Consumption of coal, which had fallen 12 percent in 2009 compared to the previous year, rose by 6 percent in 2010, EIA said.
While they are on the upswing, total U.S. carbon dioxide emissions are still 6 percent below 2005 levels.
Between 1990 and 2007, U.S. carbon dioxide emissions climbed 20 percent, but they are now only about 12 percent above 1990 levels, even accounting for the 2010 increase, EIA said.

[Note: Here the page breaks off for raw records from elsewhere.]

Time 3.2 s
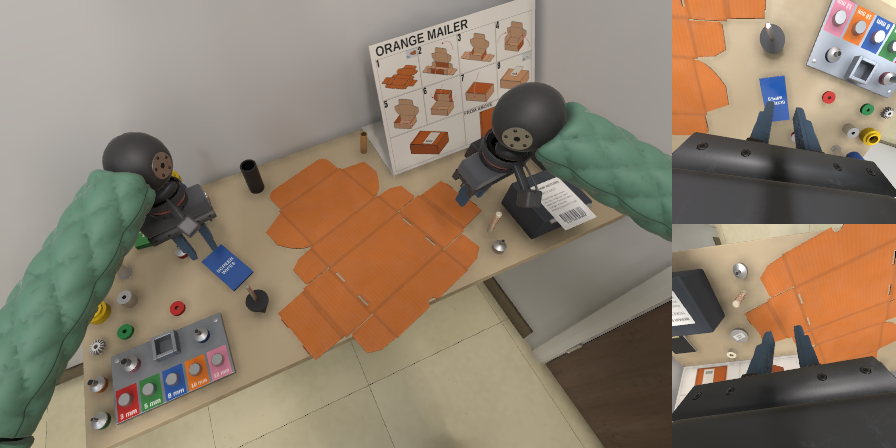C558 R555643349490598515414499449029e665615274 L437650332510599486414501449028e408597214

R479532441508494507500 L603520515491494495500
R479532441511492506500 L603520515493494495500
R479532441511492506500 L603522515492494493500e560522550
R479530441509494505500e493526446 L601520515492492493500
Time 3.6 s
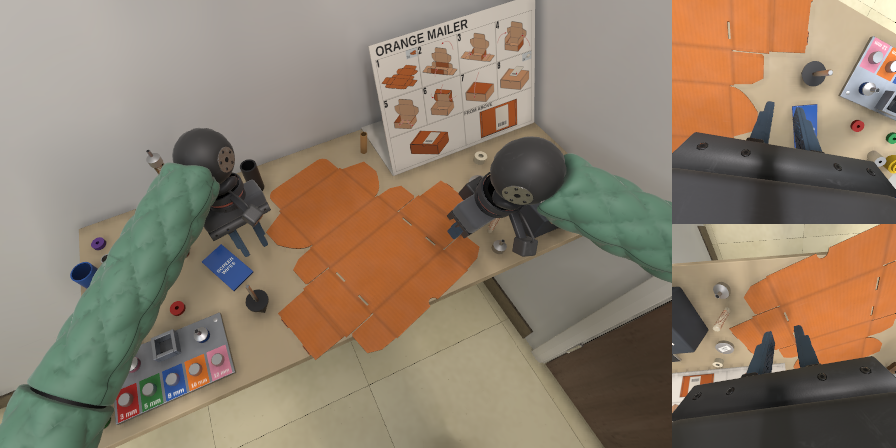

That is a relatively modest increase from 1990 levels, given that U.S. gross domestic product increased by 63 percent in that period, EIA said.
The 3.9 percent increase in energy-related emissions in 2010 was due to four factors, EIA said: slight population growth, increased energy demand by energy-intensive manufacturing, a slight increase in the carbon intensity of the energy supply due to rising demand for coal, and a hot 2010 summer that led to increased demand for air conditioning in the residential sector.
The 3.9 percent increase reported by EIA is on par with an earlier agency projection published in October 2010. (See related story; 199 WCCR, 10/13/10.)